Where in the brain might agmatine induce the features of a near-death experience? A key feature of many near-death experiences is the out of body experience. Penfield (1941) found that electrical stimulation of the right superior temporal gyrus in a patient with epilepsy could induce an out of body experience. Blanke et al. (2002) demonstrated that electrical stimulation of the right angular gyrus in a patient with epilepsy could induce an out of body experience as well. Both sets of stimulation sites lied in the right temporo-parietal region posterior to the post-central gyrus (Tong, 2003). In five patients that experienced out of body experiences of neurological origin, brain damage or brain dysfunction was localized to the temporo-parietal junction (Blanke et al., 2004). In patients with epilepsy, a small area in this region has been shown to have an integrative function for inputs from the somatosensory, auditory, and visual modalities (Matsuhashi et al., 2004). Blanke et al. (2004) suggested that ambiguous input from proprioceptive, tactile, visual, and vestibular sensory systems to the temporo-parietal junction could be involved in the precipitation of out of body experiences. Considering the fact that electrical stimulation to the right temporo-parietal junction can result in out of body experiences but not near-death experiences, a localized influence of agmatine on near-death experiences seems unlikely.

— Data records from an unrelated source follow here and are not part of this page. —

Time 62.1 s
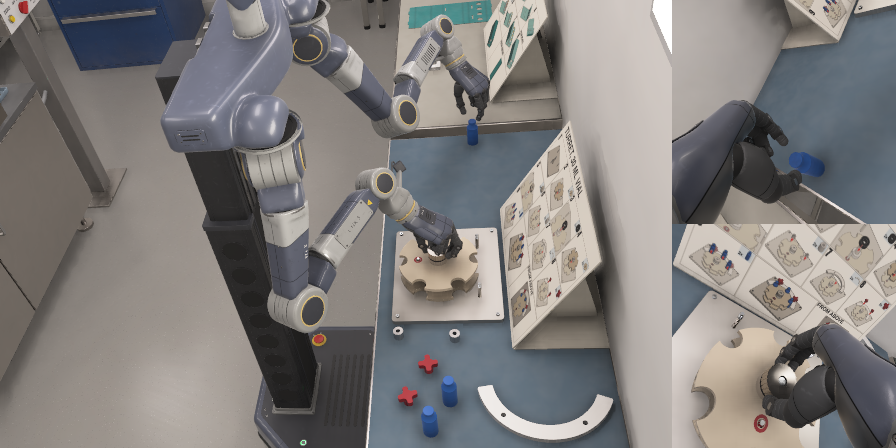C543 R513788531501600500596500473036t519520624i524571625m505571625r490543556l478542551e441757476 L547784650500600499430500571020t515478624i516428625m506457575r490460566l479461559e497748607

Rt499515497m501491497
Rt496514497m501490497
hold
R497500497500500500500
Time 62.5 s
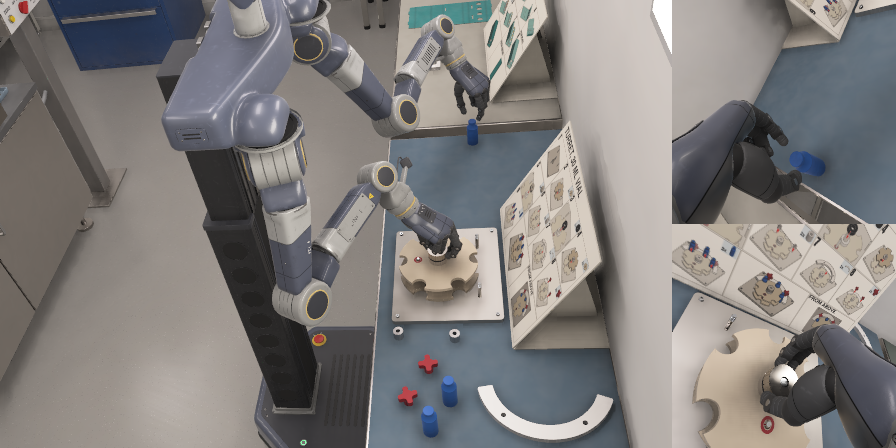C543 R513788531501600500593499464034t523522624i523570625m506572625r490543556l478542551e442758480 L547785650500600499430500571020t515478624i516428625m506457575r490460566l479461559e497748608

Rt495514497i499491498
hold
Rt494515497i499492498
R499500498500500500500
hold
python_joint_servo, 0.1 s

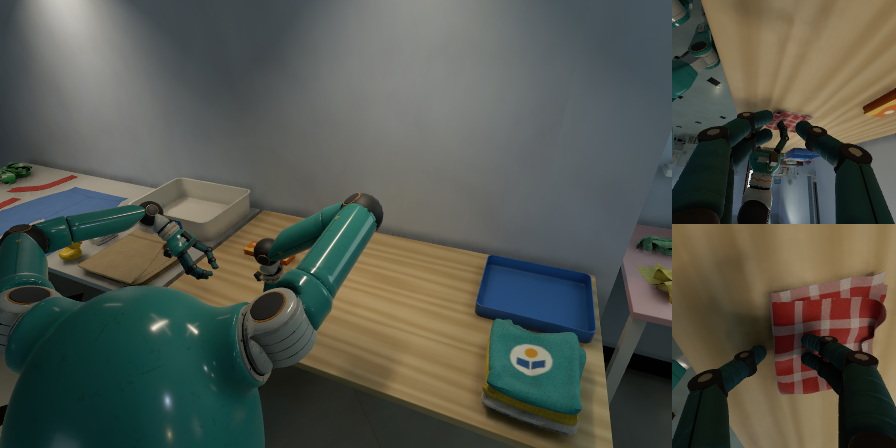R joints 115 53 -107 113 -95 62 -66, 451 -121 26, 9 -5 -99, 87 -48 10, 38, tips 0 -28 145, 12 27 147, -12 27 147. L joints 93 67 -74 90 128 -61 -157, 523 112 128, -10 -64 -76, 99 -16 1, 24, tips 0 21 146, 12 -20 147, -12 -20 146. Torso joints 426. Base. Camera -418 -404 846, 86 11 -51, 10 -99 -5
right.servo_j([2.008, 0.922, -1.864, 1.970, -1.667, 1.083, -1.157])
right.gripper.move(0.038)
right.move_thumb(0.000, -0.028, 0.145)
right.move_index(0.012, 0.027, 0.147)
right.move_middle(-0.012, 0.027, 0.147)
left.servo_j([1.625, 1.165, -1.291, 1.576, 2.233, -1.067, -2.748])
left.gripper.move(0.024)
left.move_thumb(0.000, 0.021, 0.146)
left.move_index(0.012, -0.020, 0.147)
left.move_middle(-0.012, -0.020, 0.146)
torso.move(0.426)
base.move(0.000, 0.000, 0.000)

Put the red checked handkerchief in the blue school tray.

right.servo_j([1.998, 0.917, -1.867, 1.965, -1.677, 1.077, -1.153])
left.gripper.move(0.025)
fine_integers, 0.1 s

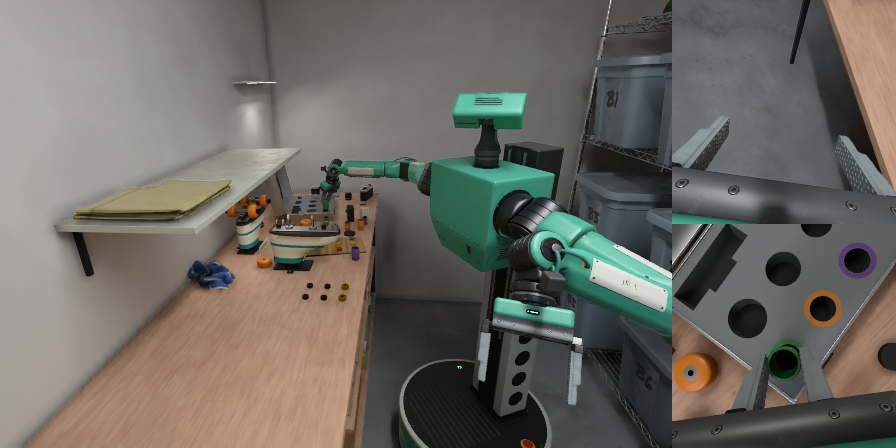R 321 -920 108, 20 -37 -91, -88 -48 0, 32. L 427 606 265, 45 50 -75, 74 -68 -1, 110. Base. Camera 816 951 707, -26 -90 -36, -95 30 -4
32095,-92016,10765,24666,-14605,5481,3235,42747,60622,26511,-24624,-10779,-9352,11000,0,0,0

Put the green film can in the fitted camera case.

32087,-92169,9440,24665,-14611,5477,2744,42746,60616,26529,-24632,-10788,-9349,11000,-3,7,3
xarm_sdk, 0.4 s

The NMDA receptor plays a critical role in a phenomenon known as auditory mismatch negativity; selective current flow through open, unblocked NMDA channels is likely to mediate mismatch negativity (Javitt et al., 1996). Ketamine, an NMDA receptor antagonist, has been shown to induce auditory mismatch negativity deficits in healthy volunteers (Umbricht et al., 2000; Kreitschmann-Andermahr et al., 2001). Visual mismatch negativity is a similar phenomenon that detects stimulus change in the visual modality; when standard visual stimuli are repeated, infrequently presented deviant stimuli produce an event related potential known as mismatch negativity (Stagg et al., 2004). Astikainen et al. (2001) found that mismatch negativity is likely to detect changes in somatosensory input as well. Although mismatch negativity has not been demonstrated for other sensory systems, it may play a similar role in detecting changes in vestibular and tactile input. Thus, the ambiguity of sensory input to the right temporo-parietal junction during out of body experiences as proposed by Blanke et al. (2004) may be a result of agmatine- induced NMDA antagonism in individuals undergoing near death experiences.

In conclusion, a variety of evidence seems to suggest that excess extracellular agmatine may induce near-death experiences in susceptible individuals. Because agmatine is an NMDA antagonist released in substantial quantities in hypoxic-ischemic conditions, it satisfies the two key criteria that must be satisfied by any potential endogenous mediator of near-death experiences. Future research should help to further clarify the role of agmatine in near-death situations.